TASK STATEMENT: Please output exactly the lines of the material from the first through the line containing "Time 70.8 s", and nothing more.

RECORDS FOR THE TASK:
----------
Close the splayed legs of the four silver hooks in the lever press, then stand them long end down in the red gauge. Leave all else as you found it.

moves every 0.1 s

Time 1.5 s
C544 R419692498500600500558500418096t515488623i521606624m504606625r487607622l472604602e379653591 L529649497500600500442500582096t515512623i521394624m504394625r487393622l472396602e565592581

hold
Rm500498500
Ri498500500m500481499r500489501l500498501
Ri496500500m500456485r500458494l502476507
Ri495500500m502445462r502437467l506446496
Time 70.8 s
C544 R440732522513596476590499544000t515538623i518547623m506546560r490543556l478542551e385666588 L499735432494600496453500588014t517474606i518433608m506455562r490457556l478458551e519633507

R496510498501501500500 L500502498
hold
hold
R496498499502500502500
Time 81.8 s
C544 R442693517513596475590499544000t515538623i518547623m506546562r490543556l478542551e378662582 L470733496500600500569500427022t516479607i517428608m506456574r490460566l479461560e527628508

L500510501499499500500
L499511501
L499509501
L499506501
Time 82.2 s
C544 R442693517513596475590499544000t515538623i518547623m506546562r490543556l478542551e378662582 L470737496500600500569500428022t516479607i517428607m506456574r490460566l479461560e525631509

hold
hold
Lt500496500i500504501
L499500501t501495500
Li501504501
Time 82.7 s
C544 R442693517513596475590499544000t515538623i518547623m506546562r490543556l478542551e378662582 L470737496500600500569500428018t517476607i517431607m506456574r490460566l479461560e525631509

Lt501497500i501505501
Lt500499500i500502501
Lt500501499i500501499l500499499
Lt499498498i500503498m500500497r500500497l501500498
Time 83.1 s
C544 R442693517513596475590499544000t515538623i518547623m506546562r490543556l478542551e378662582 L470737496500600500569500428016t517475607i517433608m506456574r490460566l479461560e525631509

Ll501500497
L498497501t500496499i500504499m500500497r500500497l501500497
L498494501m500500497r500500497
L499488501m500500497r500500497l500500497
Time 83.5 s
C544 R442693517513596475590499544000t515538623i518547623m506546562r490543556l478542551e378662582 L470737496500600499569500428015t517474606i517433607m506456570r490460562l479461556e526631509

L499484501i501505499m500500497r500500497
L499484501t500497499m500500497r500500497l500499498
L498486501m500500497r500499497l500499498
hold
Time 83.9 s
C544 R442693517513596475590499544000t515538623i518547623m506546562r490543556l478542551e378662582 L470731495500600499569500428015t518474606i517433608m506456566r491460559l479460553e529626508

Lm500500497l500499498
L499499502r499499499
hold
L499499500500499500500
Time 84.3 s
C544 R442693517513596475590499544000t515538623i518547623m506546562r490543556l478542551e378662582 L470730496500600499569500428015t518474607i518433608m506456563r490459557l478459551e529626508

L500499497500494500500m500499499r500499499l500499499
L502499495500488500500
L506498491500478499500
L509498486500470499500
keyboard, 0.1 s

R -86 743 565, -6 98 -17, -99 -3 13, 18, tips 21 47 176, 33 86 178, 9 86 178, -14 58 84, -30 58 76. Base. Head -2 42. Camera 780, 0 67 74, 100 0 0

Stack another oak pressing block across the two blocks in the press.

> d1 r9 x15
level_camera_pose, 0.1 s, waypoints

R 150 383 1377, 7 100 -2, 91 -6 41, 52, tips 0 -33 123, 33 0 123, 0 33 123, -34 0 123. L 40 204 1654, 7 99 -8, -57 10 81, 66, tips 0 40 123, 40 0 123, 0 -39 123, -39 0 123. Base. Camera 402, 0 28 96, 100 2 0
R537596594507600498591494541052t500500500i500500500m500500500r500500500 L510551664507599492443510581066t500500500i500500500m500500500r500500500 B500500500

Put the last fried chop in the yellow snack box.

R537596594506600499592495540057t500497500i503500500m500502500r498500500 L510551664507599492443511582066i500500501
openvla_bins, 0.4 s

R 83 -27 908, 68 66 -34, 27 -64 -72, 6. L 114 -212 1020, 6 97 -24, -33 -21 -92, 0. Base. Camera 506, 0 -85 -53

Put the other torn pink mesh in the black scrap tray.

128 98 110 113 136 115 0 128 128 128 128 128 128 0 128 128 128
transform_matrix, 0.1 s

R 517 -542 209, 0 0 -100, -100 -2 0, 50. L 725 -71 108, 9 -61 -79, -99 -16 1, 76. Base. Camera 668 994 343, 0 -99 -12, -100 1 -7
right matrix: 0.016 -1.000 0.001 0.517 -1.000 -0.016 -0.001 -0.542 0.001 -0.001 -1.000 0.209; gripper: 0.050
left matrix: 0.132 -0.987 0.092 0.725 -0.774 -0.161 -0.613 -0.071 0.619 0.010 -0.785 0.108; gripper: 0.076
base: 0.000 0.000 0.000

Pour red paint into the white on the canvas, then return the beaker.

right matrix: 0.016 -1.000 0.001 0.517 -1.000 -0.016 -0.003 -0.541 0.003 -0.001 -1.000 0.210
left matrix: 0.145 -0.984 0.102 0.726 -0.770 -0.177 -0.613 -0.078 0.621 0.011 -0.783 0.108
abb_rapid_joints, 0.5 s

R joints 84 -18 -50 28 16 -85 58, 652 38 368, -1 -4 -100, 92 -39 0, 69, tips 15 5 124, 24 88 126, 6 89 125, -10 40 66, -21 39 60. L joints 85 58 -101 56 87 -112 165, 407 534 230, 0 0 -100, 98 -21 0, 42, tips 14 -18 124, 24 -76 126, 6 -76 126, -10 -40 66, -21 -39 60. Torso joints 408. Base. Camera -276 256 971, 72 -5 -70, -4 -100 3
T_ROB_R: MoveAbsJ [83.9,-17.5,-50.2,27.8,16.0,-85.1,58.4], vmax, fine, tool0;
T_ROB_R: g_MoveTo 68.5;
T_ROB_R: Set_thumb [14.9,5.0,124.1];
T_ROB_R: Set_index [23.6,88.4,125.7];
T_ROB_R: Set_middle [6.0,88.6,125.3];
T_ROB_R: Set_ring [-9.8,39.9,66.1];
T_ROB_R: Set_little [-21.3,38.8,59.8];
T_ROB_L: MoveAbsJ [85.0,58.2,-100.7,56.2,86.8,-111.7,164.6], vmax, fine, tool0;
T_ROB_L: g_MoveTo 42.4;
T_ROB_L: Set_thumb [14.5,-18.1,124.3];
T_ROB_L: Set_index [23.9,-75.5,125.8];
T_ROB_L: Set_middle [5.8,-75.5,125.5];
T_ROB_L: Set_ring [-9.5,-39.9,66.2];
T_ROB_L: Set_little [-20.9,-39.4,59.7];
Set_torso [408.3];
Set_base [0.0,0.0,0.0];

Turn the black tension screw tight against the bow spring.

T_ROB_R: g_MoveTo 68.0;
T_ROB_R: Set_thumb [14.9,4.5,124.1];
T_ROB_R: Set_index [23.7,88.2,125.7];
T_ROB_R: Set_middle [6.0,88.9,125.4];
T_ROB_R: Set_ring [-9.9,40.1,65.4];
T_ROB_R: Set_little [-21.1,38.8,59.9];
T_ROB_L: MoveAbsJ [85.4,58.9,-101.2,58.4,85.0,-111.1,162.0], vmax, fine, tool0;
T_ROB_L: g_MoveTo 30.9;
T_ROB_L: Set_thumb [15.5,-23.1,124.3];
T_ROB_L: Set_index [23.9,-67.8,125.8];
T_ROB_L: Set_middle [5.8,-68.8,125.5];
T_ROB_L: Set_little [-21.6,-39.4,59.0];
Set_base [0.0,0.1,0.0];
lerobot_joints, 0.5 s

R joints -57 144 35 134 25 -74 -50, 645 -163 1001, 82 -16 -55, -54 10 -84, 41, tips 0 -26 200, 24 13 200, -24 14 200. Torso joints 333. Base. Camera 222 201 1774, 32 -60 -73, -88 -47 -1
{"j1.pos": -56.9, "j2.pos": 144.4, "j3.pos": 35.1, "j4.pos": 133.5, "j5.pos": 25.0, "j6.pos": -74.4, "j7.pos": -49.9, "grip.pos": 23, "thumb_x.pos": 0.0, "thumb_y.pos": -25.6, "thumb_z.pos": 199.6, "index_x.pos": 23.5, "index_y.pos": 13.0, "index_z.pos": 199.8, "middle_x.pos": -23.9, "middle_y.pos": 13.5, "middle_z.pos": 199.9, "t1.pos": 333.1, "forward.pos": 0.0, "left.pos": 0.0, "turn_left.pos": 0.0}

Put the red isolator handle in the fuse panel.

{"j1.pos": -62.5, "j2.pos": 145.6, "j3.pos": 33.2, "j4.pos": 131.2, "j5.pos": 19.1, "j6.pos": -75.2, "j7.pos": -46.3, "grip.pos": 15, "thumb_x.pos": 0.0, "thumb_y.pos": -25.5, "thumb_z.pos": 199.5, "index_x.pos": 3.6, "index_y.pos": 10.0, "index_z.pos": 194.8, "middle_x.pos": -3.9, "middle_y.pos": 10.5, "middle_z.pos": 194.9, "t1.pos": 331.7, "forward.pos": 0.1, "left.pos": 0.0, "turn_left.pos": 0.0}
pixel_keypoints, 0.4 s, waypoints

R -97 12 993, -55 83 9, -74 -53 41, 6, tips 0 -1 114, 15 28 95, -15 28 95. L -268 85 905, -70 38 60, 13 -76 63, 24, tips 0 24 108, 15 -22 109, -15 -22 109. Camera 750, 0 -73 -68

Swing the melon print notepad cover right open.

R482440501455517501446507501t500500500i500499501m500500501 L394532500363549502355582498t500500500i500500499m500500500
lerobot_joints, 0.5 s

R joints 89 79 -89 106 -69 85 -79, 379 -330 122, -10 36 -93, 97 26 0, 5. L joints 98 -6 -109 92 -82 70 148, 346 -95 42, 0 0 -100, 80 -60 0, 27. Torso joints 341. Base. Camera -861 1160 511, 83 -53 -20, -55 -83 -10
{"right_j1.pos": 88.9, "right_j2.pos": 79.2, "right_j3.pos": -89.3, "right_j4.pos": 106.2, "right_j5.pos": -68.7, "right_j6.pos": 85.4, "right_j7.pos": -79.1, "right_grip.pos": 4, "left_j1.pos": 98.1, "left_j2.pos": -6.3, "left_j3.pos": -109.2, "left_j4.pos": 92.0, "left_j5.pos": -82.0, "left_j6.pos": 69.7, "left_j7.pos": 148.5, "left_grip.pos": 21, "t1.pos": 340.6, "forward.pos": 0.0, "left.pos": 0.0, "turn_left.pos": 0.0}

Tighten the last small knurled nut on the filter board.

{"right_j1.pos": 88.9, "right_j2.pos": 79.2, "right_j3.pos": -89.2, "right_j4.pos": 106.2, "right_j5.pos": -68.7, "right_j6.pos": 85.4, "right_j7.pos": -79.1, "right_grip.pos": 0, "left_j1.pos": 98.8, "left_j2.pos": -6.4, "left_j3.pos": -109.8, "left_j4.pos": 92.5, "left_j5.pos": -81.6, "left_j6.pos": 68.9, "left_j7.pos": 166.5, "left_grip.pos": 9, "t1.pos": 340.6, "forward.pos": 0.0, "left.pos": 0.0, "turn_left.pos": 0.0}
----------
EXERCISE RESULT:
Close the splayed legs of the four silver hooks in the lever press, then stand them long end down in the red gauge. Leave all else as you found it.

moves every 0.1 s

Time 1.5 s
C544 R419692498500600500558500418096t515488623i521606624m504606625r487607622l472604602e379653591 L529649497500600500442500582096t515512623i521394624m504394625r487393622l472396602e565592581

hold
Rm500498500
Ri498500500m500481499r500489501l500498501
Ri496500500m500456485r500458494l502476507
Ri495500500m502445462r502437467l506446496
Time 70.8 s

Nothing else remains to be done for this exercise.